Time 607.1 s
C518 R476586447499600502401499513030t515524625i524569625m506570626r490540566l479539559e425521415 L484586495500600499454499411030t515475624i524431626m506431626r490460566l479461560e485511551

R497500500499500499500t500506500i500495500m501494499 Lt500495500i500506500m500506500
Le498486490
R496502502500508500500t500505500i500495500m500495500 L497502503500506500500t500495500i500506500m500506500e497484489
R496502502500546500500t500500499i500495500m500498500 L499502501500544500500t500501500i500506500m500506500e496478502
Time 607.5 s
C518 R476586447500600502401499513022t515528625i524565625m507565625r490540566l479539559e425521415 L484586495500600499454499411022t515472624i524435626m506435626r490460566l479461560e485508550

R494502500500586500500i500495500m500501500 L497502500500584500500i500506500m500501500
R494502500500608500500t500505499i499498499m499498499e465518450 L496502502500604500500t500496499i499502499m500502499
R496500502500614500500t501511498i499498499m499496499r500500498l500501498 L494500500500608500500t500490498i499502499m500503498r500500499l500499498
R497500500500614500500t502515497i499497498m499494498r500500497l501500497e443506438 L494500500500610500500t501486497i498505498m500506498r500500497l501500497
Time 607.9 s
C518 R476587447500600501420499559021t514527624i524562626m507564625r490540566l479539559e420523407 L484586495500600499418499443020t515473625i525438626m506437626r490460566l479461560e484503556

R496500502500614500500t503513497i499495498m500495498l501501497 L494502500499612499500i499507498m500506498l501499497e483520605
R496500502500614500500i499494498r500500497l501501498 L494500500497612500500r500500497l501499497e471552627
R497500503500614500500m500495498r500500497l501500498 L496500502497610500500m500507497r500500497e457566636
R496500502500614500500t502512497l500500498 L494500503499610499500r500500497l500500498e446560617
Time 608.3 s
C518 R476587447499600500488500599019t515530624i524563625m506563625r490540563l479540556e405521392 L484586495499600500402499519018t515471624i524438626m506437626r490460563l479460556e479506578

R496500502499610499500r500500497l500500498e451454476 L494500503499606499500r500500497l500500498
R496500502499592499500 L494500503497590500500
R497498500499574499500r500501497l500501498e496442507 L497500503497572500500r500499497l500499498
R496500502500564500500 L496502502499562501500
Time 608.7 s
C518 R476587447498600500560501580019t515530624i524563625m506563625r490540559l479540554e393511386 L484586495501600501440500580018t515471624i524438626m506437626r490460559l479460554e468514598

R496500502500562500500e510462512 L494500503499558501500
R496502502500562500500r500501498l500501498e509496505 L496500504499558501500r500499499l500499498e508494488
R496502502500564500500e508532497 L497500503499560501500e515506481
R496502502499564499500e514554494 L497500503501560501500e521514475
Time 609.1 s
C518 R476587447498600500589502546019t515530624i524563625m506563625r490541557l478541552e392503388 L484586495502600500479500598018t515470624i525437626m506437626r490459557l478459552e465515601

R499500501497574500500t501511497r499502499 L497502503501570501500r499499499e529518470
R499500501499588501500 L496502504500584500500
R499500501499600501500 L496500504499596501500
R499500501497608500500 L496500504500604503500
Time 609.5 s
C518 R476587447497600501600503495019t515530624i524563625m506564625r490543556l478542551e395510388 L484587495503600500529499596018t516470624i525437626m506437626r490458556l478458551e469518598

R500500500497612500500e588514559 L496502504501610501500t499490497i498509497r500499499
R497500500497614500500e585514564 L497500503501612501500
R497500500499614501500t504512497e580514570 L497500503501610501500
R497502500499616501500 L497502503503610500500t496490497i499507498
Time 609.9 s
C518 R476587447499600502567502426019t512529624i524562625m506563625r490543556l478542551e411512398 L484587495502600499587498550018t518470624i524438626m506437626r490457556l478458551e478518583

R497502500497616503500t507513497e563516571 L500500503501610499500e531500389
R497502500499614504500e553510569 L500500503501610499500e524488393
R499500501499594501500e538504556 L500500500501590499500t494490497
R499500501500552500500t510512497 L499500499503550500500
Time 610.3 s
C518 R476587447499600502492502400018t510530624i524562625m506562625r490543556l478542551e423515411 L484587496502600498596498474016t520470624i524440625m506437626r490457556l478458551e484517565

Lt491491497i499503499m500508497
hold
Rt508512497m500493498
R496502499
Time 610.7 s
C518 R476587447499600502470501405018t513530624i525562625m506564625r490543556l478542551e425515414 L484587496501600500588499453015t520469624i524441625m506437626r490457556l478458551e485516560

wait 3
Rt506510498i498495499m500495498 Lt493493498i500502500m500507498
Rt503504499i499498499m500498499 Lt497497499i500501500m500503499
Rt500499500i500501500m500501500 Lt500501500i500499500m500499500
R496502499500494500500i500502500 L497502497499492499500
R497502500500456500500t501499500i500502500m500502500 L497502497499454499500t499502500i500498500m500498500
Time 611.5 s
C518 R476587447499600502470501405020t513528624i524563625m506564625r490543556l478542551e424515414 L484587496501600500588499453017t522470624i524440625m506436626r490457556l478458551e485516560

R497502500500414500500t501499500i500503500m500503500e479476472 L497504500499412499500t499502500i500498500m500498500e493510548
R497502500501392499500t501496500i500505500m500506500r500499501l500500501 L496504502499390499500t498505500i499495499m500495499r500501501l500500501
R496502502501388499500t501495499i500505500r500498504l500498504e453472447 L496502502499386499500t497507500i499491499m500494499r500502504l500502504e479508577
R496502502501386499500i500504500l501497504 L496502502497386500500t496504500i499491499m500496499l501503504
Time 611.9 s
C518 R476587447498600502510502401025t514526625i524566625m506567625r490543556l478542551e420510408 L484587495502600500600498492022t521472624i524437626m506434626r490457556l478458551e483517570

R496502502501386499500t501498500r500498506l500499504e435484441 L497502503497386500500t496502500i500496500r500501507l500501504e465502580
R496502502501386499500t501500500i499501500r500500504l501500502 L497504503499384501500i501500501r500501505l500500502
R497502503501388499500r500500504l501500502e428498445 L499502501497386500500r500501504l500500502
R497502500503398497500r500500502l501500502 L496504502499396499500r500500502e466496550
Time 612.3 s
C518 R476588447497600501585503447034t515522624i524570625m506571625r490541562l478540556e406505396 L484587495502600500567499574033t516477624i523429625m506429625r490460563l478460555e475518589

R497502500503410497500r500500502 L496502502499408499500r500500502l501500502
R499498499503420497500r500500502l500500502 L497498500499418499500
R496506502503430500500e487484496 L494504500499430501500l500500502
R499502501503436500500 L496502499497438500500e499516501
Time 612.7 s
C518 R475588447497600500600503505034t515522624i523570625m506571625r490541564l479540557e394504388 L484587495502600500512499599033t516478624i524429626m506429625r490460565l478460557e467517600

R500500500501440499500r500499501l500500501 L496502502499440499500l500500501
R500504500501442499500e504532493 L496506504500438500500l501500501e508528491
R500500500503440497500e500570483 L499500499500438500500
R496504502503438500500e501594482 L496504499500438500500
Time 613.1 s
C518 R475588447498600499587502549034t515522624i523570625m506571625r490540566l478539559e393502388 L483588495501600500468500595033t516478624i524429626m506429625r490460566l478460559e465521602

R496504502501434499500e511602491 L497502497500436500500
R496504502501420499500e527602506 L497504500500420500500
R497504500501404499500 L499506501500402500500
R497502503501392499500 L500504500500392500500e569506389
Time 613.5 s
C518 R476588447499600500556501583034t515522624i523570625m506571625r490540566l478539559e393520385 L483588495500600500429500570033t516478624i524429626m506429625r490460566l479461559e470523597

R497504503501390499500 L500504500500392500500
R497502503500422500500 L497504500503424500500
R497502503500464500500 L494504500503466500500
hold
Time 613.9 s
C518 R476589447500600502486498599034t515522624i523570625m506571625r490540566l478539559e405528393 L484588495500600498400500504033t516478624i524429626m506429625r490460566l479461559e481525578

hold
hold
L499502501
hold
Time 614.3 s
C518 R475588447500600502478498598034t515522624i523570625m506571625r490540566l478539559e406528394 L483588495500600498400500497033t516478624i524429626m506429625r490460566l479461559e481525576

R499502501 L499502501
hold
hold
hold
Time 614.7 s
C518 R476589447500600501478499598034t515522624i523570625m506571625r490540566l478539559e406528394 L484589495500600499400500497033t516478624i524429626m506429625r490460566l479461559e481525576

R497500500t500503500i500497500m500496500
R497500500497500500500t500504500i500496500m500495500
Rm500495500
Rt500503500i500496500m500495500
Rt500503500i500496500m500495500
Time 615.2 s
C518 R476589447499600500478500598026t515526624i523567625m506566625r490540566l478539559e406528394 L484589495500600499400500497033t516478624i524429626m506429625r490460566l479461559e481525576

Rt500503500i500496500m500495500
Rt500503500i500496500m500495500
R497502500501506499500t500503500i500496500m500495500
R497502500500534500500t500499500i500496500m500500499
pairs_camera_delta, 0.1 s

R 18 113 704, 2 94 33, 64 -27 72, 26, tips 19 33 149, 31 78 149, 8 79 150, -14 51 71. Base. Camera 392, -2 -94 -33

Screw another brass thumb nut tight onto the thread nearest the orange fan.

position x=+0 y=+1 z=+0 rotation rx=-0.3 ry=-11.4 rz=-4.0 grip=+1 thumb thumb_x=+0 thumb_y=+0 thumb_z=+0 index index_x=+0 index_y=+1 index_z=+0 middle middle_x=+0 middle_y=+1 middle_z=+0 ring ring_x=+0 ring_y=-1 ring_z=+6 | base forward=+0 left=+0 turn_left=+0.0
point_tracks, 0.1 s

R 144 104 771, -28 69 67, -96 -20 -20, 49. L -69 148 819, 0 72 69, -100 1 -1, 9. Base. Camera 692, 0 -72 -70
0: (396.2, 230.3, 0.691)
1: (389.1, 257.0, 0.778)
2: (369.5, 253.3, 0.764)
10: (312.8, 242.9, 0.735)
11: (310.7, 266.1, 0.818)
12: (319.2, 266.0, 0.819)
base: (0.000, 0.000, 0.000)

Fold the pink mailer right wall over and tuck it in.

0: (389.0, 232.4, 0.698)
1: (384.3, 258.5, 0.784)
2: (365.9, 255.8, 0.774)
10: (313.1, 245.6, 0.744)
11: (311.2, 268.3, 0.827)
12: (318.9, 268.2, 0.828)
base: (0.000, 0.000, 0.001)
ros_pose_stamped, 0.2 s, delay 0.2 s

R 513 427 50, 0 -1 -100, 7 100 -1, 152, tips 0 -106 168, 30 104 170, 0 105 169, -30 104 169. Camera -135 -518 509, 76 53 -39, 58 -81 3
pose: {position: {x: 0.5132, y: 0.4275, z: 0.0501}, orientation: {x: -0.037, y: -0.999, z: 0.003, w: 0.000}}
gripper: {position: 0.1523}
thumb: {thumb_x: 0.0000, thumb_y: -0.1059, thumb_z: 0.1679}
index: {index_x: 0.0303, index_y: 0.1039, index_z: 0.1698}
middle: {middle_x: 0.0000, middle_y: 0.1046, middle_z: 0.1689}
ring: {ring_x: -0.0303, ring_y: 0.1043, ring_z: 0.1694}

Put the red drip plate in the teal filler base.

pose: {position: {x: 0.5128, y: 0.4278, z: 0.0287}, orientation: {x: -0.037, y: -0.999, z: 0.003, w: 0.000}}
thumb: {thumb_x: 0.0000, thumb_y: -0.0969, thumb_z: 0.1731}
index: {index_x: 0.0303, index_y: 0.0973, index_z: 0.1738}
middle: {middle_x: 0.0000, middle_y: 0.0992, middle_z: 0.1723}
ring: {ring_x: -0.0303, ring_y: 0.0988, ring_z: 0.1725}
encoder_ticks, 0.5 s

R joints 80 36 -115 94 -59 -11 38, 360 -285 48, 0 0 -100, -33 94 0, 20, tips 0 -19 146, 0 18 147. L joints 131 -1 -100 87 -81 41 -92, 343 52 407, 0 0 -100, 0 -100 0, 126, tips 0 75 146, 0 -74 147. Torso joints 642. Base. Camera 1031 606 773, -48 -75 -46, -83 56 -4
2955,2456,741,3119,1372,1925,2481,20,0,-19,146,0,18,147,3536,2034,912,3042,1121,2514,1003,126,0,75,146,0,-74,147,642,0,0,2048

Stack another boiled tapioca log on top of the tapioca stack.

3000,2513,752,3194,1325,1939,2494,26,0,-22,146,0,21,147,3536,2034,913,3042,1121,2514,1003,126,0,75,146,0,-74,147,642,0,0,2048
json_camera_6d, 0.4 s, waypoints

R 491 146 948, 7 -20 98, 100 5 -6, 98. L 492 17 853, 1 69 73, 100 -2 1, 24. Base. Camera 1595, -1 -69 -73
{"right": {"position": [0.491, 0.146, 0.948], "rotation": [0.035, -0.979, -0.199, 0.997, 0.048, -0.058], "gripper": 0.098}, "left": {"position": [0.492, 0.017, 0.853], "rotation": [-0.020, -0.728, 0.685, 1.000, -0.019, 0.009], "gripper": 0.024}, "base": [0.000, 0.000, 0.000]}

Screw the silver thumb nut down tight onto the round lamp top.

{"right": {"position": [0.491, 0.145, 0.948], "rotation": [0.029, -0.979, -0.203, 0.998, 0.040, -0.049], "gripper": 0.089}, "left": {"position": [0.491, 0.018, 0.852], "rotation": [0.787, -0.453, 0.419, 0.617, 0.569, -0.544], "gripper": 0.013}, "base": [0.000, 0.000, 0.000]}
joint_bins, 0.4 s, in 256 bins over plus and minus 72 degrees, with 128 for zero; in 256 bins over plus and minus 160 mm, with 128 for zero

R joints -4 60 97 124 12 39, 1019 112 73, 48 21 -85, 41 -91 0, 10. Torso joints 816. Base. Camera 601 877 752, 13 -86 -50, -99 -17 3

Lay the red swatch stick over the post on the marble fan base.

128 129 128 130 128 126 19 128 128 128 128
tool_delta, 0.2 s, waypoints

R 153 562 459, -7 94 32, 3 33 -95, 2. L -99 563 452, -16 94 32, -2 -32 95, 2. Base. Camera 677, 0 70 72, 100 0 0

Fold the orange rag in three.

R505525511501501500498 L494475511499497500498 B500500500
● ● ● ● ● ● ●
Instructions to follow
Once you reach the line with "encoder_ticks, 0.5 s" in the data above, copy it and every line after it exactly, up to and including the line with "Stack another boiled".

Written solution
encoder_ticks, 0.5 s

R joints 80 36 -115 94 -59 -11 38, 360 -285 48, 0 0 -100, -33 94 0, 20, tips 0 -19 146, 0 18 147. L joints 131 -1 -100 87 -81 41 -92, 343 52 407, 0 0 -100, 0 -100 0, 126, tips 0 75 146, 0 -74 147. Torso joints 642. Base. Camera 1031 606 773, -48 -75 -46, -83 56 -4
2955,2456,741,3119,1372,1925,2481,20,0,-19,146,0,18,147,3536,2034,912,3042,1121,2514,1003,126,0,75,146,0,-74,147,642,0,0,2048

Stack another boiled tapioca log on top of the tapioca stack.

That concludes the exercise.